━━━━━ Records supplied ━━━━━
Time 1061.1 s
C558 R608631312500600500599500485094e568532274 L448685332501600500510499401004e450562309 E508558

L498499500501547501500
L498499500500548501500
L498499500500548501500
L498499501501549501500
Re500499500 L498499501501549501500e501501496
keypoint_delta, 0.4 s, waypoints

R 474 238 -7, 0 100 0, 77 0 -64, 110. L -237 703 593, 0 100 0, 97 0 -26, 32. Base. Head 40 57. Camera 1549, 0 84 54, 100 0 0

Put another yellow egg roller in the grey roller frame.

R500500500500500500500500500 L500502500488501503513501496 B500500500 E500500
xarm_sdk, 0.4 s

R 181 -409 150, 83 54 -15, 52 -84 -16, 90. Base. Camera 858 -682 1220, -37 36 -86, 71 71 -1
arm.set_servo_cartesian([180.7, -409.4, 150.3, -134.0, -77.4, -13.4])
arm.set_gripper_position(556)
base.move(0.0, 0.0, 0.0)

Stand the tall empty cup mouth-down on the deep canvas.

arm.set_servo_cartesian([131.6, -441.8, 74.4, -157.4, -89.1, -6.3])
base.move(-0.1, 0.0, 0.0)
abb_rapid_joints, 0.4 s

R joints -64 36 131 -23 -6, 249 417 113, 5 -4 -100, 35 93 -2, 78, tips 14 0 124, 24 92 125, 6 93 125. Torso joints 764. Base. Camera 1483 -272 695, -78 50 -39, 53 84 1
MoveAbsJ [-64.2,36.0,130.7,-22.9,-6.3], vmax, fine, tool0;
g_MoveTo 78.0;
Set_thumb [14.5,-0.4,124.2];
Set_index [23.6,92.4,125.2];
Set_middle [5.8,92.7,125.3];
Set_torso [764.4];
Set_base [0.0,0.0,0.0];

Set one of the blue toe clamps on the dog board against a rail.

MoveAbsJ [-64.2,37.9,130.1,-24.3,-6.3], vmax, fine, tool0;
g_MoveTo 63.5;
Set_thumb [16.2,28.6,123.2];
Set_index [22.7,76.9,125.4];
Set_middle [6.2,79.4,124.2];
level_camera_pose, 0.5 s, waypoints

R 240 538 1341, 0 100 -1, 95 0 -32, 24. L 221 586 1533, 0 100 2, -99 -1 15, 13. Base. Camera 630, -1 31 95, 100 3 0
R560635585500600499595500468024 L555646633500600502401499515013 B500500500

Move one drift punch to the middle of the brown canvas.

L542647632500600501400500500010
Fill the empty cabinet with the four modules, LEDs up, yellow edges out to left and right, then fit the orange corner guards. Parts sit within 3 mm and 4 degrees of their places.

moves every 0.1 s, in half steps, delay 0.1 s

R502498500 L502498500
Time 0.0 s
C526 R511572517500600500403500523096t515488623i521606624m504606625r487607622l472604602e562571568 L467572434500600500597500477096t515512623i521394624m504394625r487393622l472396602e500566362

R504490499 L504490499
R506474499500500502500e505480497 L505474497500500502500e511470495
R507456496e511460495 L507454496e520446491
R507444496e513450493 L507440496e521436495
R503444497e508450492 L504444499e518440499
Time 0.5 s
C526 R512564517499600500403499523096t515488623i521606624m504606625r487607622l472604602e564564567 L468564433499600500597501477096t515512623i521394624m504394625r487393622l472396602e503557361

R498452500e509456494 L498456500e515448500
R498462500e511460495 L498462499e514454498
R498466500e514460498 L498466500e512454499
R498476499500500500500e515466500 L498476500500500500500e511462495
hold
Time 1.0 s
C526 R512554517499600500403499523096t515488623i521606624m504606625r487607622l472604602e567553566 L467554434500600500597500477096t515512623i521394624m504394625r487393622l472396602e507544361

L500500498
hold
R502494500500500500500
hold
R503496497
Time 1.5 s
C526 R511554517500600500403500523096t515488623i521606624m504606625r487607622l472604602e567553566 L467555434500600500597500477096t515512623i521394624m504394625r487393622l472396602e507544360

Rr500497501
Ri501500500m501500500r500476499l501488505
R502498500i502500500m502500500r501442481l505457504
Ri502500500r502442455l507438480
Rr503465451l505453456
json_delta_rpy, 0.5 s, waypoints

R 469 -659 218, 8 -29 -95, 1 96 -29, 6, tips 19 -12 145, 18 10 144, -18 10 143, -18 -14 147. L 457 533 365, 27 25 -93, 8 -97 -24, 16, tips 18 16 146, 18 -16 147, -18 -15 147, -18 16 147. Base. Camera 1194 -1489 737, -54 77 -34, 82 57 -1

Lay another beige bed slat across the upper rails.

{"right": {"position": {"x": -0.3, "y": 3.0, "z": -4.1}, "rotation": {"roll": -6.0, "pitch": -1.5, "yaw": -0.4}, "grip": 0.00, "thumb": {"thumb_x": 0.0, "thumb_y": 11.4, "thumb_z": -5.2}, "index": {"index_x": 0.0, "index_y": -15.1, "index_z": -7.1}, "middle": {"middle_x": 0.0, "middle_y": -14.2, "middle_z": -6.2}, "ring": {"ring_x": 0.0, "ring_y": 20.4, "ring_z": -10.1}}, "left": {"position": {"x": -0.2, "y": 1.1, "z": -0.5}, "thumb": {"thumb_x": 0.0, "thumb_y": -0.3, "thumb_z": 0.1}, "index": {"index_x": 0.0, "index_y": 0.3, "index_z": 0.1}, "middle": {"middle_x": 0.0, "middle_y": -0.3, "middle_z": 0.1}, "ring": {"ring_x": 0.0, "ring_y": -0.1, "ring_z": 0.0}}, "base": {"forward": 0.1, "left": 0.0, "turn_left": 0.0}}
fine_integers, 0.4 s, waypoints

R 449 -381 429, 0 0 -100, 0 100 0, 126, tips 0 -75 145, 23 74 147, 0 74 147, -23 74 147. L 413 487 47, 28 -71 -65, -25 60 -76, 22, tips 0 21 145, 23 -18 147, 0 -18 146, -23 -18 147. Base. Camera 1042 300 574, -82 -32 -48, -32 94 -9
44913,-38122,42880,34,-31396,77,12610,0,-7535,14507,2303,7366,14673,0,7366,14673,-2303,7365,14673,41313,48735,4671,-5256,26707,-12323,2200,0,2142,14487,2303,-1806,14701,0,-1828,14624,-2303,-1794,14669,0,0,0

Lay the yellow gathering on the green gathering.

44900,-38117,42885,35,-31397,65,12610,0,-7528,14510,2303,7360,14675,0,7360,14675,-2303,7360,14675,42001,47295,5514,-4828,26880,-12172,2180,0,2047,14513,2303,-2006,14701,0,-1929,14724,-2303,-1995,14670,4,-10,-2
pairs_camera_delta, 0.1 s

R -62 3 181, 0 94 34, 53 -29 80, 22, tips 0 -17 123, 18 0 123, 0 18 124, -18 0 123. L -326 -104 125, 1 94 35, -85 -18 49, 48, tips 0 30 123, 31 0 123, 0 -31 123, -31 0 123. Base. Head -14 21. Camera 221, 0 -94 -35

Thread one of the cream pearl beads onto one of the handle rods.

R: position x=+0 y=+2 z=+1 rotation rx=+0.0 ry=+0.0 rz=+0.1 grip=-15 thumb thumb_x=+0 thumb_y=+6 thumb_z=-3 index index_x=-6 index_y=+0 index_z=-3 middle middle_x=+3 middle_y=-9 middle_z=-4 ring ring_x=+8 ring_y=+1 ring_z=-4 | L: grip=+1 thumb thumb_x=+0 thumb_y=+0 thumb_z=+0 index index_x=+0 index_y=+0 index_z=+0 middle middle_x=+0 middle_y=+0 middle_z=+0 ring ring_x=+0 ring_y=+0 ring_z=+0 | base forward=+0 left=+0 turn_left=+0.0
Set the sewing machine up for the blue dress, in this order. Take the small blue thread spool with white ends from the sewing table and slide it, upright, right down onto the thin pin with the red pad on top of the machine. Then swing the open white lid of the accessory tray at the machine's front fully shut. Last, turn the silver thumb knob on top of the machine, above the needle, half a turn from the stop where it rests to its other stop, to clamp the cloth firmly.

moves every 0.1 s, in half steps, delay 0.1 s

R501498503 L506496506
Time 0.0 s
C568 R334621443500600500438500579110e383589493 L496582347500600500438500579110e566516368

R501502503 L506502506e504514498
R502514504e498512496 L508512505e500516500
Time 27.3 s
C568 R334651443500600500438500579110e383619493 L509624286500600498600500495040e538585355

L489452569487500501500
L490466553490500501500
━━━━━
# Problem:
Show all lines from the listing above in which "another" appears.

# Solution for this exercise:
Put another yellow egg roller in the grey roller frame.
Lay another beige bed slat across the upper rails.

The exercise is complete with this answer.